“有,當然有!”古壺看著丁主簿,微微一笑,十分肯定地說,“沒有辦法,我怎麼敢帶你們來這兒。”
“什麼辦——”丁主簿問了三個字閉了嘴,顯然他也覺得那樣問不合適,繼而改口說:“我相信大人有辦法,你前面用的這些破敵招數,其他人誰能想得到?只有古大人你才想得出來。”

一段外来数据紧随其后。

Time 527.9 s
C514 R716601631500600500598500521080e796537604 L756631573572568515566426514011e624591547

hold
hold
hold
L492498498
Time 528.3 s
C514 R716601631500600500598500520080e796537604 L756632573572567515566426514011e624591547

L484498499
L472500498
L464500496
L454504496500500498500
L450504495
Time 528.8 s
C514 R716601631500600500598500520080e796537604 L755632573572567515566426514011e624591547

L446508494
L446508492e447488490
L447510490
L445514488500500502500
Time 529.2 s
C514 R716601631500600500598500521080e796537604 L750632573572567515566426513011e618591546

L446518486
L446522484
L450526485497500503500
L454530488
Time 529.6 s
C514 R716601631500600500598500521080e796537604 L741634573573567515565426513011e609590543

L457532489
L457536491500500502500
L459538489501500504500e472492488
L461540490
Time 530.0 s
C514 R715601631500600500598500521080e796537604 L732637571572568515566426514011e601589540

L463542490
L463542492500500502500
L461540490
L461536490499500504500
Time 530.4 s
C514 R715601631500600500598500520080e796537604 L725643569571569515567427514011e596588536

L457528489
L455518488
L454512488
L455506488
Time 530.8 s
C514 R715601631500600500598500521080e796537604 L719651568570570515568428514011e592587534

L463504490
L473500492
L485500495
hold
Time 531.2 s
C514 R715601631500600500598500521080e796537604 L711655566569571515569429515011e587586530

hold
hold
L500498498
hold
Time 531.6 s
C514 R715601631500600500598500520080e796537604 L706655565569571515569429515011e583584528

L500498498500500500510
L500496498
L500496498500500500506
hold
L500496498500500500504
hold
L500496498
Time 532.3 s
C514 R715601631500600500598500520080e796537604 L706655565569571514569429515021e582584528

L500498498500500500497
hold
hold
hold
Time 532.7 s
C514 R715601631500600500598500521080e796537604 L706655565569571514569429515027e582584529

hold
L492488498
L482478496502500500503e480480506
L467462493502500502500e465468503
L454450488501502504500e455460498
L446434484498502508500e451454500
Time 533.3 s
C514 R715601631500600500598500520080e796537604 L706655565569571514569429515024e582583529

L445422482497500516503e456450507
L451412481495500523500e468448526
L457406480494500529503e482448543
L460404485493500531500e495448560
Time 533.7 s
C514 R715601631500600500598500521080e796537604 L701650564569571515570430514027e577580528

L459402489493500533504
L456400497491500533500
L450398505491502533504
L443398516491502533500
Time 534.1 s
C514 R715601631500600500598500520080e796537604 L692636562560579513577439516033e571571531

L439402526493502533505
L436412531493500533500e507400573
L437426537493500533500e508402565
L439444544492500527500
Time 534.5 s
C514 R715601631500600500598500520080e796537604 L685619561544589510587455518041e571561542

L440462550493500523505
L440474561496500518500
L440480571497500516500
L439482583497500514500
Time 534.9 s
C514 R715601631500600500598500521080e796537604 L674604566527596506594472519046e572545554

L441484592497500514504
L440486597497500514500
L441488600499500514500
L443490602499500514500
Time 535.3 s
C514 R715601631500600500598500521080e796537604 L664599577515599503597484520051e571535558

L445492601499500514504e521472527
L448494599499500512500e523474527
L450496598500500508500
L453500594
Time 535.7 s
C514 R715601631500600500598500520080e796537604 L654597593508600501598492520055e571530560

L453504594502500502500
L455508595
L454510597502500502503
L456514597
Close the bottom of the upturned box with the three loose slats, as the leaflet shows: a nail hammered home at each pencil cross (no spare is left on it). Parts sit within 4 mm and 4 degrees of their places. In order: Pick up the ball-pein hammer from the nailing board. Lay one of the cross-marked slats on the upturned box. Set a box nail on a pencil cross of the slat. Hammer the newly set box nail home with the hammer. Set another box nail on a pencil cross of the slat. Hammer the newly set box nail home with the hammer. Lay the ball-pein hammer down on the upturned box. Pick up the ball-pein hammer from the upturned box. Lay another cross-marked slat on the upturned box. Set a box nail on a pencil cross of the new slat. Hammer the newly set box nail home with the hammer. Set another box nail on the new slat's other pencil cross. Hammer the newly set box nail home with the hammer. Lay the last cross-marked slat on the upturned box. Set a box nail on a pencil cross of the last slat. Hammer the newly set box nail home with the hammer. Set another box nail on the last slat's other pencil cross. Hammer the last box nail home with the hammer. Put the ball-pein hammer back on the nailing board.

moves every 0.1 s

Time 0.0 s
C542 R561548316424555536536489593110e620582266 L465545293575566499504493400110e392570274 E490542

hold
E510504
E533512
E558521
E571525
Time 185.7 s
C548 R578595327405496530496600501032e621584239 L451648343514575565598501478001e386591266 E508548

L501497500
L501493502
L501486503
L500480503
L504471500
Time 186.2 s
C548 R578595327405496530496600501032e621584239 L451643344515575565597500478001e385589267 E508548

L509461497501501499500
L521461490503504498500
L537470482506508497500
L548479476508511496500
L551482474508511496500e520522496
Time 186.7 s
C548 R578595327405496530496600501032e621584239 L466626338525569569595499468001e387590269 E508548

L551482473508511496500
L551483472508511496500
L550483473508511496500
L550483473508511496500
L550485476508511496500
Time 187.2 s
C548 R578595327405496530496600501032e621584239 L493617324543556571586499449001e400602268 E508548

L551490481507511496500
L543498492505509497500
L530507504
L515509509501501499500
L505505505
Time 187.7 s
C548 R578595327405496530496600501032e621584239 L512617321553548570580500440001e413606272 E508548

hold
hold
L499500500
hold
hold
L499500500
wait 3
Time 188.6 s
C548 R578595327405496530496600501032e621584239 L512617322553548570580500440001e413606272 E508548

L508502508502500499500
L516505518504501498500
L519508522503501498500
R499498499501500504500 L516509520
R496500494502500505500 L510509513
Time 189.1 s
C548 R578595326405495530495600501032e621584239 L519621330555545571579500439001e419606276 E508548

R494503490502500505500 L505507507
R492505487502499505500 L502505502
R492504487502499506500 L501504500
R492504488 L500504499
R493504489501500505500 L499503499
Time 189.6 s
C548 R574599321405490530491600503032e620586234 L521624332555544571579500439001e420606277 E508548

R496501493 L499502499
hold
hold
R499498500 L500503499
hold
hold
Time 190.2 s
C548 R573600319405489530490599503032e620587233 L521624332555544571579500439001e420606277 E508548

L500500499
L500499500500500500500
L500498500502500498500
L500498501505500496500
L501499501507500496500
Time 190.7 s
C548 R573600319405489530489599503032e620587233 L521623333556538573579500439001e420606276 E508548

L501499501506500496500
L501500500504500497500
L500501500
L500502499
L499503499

“呵呵——”古壺笑輕輕一笑,丁主簿這幾句讚揚,聽起來還是滿舒心的。
“丁大人。”古壺說,“你和刀風帶人先給傷者包紮,無論我方還是敵方被俘虜傷員都要醫治,同時加緊埋鍋造飯,這一場廝殺下來,人人都餓了。”
“遵命!”丁主簿激昂地應了一聲,大步走開去做事了。
丁主簿這人啊,辦事能力還是挺不錯的,就是有些膽小,也許以後可以讓他一直跟著自己幹,古壺看著丁主簿的背影想。
只是——他皺起了眉頭,那兩百多的屍體怎麼辦,己方人的屍體要帶回去隆重安葬,還要給其家人多多撫卹,敵人的屍體可就地掩埋,可這也需要相當多的人手啊!
還有,二道毛也該來了,也不知讓他辦的事辦得如何了,這可關係到最後的總攻,所有事情得好好釐清,可不能在最後關鍵的時候出紕漏弄個功虧一簣。
想到這裡,古壺趕緊巡視那十多個被堵住的寨堡暗道口。
這些暗道口極為隱蔽,有的是大石後,有的在灌木叢裡,有的在枯樹根旁,要不是剛才親眼看見逃回的蟬族進入暗道,外人極難察覺。
這些暗道口雖然位置不同,形狀各一,但無一不是大石砌築而成,且基本埋在地下,石門厚重,幾個人全力推,根本紋絲不動,裡面肯定由機關控制,從外面完全無法開啟。
這時,石誠帶人回來了。
石誠說:“我們都挨家挨戶看了,寨子中沒有一個人,連貓狗都沒有,一定是全部撤入了寨堡中,真不知道那裡面能藏多少人。”
天色漸漸暗下來,古壺看著眼前百步開外這巨大的寨堡,像一頭俯臥山中的巨大怪獸,只有有人招惹它,就會被它踩扁或咬碎。
“沒事,只要我們守好暗道口,他們出不來,就只能等著被我們甕中捉鱉。”古壺說。
“還有——”古壺湊近跟石誠耳語一番,石誠點點頭,飄然離去。
這晚上,古壺一方的人就像把耗子追進洞的貓,死死地守住洞口,我進不去,你也別想出來,出來就咬死你。
冬夜寒冷,大家就燃起篝火,圍著火,烤著羊肉,一個時辰一輪,與崗哨和守暗道口的人輪換著。
侯戈睡在不著,帶著大個不時的巡視。
古壺靠著柴禾,半躺在篝火旁,前半夜也睡不著,後半夜入睡了,卻做了個奇怪的夢。
在夢中,他和霞郡主,帶著母親、兄嫂和侄兒,還有小妹古莉,一番漫長的跋涉後,一家人到了曾經的那個華燈閃爍車水馬龍的繁華世界。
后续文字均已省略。